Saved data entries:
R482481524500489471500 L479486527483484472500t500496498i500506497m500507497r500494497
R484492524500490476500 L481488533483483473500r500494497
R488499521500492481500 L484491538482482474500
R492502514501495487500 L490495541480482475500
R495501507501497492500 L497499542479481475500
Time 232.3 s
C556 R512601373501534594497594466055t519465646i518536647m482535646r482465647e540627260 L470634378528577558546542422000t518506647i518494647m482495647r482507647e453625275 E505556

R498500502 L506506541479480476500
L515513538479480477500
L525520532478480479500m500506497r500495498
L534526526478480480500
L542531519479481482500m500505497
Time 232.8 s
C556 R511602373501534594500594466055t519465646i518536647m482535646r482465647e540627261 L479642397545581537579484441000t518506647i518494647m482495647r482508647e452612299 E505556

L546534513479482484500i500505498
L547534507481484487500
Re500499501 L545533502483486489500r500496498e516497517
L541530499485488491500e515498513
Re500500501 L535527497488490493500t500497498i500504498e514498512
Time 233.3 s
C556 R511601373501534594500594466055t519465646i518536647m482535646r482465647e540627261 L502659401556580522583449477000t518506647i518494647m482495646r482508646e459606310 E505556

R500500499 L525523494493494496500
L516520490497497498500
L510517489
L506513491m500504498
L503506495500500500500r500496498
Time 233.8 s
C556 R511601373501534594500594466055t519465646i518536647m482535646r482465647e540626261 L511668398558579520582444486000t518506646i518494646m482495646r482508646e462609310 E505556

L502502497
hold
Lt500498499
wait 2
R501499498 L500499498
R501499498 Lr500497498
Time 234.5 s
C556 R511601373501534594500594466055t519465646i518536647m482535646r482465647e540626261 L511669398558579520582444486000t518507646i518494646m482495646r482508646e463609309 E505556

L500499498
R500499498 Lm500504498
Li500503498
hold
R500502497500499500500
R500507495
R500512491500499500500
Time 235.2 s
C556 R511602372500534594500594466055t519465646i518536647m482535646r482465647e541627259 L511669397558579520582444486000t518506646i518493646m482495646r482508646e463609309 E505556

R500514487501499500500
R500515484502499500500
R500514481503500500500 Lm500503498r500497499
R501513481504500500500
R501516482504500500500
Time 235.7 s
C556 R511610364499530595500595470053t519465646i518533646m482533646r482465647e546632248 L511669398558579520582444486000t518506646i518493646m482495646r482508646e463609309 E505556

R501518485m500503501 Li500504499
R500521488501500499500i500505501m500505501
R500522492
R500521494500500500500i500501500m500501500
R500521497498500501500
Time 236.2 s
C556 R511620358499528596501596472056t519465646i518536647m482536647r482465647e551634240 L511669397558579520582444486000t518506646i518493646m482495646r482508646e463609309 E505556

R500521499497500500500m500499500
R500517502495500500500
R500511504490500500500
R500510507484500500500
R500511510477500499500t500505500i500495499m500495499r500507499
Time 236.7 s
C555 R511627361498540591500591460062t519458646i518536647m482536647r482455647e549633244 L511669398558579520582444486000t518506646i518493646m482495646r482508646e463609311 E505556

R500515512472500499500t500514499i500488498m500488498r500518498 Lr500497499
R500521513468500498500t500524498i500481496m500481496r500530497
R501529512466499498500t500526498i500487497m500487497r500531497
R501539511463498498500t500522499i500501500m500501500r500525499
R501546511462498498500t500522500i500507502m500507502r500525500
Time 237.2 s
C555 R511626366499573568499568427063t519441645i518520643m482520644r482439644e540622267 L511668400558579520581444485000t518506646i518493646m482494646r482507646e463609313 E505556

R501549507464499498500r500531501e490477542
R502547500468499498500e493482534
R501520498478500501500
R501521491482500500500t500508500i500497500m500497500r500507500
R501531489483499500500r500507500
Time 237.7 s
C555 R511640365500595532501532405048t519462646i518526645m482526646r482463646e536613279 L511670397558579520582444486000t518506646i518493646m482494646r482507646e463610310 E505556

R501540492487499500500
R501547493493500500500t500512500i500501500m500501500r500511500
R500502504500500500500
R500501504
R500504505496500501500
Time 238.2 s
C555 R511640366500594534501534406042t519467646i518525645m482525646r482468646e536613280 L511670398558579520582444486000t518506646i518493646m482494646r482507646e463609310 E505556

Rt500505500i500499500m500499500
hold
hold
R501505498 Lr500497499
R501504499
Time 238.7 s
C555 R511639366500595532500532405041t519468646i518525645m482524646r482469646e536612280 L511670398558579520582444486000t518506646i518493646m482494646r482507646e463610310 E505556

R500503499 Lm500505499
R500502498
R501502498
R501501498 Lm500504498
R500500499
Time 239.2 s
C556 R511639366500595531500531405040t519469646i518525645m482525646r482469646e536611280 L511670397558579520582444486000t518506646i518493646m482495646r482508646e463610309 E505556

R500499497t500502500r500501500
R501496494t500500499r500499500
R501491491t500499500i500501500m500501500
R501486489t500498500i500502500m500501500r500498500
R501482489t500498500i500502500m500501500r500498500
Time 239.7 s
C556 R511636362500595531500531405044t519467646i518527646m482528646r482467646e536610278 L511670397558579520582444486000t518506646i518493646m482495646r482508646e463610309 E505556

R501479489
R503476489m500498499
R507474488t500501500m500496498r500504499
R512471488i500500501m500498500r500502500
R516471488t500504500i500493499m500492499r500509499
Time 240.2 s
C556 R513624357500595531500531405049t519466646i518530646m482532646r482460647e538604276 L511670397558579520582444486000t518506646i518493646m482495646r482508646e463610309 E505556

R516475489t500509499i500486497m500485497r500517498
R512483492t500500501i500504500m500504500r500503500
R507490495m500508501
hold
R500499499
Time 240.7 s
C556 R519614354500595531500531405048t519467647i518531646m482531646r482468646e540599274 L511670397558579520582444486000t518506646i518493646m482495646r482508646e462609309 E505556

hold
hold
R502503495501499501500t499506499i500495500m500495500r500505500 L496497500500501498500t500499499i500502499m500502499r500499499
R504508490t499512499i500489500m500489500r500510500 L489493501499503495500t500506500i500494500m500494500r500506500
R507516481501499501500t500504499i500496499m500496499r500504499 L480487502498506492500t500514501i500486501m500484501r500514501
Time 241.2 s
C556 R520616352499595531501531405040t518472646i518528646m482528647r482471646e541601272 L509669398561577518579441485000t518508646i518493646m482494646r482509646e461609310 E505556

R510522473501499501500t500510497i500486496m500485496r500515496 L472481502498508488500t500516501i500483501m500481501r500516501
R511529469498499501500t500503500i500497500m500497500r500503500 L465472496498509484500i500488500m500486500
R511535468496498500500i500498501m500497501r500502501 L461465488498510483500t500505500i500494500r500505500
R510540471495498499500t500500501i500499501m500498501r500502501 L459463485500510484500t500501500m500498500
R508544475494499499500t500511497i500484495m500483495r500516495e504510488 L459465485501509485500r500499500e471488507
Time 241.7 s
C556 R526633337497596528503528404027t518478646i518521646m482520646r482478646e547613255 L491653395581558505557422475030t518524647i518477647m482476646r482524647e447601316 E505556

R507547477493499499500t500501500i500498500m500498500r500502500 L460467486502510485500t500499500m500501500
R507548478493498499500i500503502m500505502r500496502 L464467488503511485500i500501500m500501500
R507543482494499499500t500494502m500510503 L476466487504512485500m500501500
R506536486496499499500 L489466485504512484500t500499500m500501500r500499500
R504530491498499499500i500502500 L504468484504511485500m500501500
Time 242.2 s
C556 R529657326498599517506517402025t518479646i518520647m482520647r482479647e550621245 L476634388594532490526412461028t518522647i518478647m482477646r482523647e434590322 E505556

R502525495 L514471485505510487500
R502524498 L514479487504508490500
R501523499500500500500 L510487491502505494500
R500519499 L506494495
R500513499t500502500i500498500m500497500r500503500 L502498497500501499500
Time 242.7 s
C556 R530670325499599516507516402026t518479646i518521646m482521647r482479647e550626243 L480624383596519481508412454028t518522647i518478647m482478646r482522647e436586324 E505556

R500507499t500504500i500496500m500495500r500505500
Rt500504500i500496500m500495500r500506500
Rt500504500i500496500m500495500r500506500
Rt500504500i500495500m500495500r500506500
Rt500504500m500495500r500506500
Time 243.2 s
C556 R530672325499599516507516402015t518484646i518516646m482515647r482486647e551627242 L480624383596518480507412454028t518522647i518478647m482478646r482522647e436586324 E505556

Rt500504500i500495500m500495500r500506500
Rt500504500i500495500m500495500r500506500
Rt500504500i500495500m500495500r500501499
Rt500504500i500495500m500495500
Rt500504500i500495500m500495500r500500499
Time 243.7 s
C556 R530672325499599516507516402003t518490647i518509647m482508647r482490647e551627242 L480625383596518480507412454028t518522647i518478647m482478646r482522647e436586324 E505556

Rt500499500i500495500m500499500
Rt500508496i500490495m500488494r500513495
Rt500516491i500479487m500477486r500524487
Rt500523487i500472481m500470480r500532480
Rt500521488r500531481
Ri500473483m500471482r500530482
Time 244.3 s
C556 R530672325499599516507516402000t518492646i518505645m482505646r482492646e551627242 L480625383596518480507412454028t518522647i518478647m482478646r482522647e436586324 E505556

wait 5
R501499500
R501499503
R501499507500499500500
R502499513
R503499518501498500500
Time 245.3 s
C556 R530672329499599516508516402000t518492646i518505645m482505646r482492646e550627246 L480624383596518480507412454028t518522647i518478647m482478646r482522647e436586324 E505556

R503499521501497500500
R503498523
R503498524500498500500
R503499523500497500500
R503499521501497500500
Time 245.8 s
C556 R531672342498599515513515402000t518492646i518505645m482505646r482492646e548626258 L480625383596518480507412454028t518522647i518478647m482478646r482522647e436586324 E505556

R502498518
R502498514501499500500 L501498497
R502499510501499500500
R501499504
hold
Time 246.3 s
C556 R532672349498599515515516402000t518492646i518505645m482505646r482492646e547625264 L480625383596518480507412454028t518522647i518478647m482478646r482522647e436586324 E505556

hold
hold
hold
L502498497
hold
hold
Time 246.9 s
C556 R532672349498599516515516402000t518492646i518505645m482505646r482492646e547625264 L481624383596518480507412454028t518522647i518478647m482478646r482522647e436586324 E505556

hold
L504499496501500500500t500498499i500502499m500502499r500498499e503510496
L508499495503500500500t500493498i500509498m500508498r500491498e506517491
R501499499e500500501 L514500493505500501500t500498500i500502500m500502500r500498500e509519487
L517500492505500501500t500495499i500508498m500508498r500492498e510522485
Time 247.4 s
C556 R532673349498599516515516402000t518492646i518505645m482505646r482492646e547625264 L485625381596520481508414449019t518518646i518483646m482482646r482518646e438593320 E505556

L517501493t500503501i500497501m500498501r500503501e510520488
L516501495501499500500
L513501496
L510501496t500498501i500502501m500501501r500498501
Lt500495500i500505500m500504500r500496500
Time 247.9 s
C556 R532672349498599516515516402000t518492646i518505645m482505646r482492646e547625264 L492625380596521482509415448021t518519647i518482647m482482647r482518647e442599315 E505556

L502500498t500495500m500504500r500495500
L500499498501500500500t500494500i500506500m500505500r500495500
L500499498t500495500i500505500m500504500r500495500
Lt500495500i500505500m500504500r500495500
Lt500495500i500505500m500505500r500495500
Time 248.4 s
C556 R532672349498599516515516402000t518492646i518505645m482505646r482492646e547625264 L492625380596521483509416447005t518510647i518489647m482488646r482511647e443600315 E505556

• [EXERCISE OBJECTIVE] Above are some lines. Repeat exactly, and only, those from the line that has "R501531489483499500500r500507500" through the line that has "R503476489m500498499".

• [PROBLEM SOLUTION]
R501531489483499500500r500507500
Time 237.7 s
C555 R511640365500595532501532405048t519462646i518526645m482526646r482463646e536613279 L511670397558579520582444486000t518506646i518493646m482494646r482507646e463610310 E505556

R501540492487499500500
R501547493493500500500t500512500i500501500m500501500r500511500
R500502504500500500500
R500501504
R500504505496500501500
Time 238.2 s
C555 R511640366500594534501534406042t519467646i518525645m482525646r482468646e536613280 L511670398558579520582444486000t518506646i518493646m482494646r482507646e463609310 E505556

Rt500505500i500499500m500499500
hold
hold
R501505498 Lr500497499
R501504499
Time 238.7 s
C555 R511639366500595532500532405041t519468646i518525645m482524646r482469646e536612280 L511670398558579520582444486000t518506646i518493646m482494646r482507646e463610310 E505556

R500503499 Lm500505499
R500502498
R501502498
R501501498 Lm500504498
R500500499
Time 239.2 s
C556 R511639366500595531500531405040t519469646i518525645m482525646r482469646e536611280 L511670397558579520582444486000t518506646i518493646m482495646r482508646e463610309 E505556

R500499497t500502500r500501500
R501496494t500500499r500499500
R501491491t500499500i500501500m500501500
R501486489t500498500i500502500m500501500r500498500
R501482489t500498500i500502500m500501500r500498500
Time 239.7 s
C556 R511636362500595531500531405044t519467646i518527646m482528646r482467646e536610278 L511670397558579520582444486000t518506646i518493646m482495646r482508646e463610309 E505556

R501479489
R503476489m500498499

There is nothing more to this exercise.